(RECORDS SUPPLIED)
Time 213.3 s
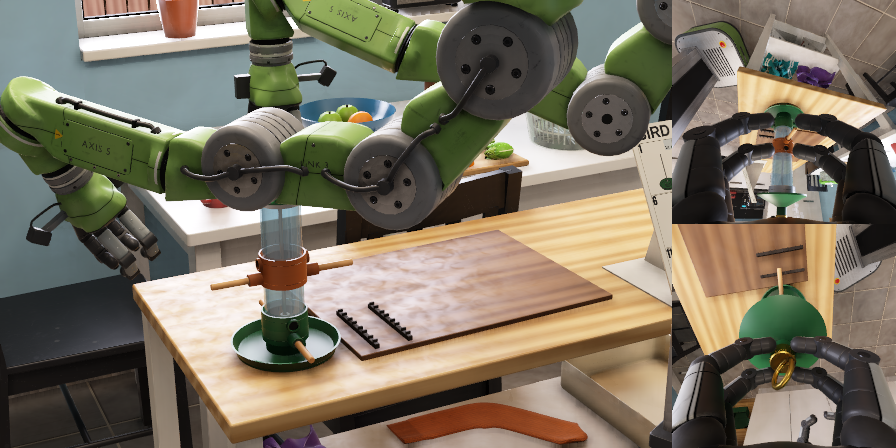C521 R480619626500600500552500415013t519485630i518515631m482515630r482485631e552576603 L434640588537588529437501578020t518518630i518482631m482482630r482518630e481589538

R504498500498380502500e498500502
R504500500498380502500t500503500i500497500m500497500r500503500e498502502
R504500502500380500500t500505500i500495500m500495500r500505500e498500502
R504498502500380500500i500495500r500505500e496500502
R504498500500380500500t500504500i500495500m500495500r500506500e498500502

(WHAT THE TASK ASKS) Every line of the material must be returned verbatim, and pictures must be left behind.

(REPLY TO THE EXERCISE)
Time 213.3 s
C521 R480619626500600500552500415013t519485630i518515631m482515630r482485631e552576603 L434640588537588529437501578020t518518630i518482631m482482630r482518630e481589538

R504498500498380502500e498500502
R504500500498380502500t500503500i500497500m500497500r500503500e498502502
R504500502500380500500t500505500i500495500m500495500r500505500e498500502
R504498502500380500500i500495500r500505500e496500502
R504498500500380500500t500504500i500495500m500495500r500506500e498500502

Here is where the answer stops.